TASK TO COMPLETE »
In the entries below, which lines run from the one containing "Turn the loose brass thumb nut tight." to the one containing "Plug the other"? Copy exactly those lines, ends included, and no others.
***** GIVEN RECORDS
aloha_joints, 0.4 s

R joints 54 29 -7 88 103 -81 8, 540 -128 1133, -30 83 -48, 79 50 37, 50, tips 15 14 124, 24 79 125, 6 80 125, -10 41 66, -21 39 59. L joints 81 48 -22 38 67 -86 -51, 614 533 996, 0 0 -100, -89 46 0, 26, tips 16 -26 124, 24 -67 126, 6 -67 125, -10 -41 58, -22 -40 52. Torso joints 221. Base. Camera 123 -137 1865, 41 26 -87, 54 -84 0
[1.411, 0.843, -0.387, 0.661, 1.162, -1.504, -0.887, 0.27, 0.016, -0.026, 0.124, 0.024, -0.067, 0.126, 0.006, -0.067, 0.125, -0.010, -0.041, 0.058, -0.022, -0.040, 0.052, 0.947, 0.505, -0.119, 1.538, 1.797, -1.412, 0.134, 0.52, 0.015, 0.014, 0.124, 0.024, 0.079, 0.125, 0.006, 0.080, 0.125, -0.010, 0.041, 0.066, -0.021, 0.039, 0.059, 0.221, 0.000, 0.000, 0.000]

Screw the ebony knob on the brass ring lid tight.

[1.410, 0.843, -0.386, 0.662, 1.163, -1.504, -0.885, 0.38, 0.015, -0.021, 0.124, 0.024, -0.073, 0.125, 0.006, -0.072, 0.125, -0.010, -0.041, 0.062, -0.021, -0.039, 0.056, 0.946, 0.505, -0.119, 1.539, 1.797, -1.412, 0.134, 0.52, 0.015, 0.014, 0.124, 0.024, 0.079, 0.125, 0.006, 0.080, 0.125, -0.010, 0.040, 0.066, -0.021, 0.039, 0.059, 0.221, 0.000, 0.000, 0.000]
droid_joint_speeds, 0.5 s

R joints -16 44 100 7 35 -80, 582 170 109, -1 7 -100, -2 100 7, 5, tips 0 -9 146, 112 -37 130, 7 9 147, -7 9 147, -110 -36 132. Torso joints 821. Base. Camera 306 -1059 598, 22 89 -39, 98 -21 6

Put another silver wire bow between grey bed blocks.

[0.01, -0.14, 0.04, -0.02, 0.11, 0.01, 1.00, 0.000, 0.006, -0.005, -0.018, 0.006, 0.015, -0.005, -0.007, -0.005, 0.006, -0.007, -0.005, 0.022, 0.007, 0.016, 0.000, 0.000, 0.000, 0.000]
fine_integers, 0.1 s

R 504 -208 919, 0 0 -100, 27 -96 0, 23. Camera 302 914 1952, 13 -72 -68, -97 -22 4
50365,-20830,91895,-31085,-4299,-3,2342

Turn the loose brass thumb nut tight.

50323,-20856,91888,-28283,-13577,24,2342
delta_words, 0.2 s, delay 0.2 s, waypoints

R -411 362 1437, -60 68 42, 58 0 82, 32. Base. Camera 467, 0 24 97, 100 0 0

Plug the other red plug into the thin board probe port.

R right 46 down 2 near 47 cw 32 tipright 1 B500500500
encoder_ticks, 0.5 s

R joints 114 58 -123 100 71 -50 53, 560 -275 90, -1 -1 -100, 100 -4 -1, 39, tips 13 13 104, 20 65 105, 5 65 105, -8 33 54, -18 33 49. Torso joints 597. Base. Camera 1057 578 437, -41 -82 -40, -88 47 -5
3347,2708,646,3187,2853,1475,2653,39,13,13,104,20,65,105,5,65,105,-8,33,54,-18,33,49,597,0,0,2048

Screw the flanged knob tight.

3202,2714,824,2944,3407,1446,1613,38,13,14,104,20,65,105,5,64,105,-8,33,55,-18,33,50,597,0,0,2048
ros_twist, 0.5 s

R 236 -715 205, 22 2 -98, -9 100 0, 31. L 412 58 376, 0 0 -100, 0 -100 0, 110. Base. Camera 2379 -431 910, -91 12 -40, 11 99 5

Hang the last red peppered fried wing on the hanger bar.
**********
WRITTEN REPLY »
Turn the loose brass thumb nut tight.

50323,-20856,91888,-28283,-13577,24,2342
delta_words, 0.2 s, delay 0.2 s, waypoints

R -411 362 1437, -60 68 42, 58 0 82, 32. Base. Camera 467, 0 24 97, 100 0 0

Plug the other red plug into the thin board probe port.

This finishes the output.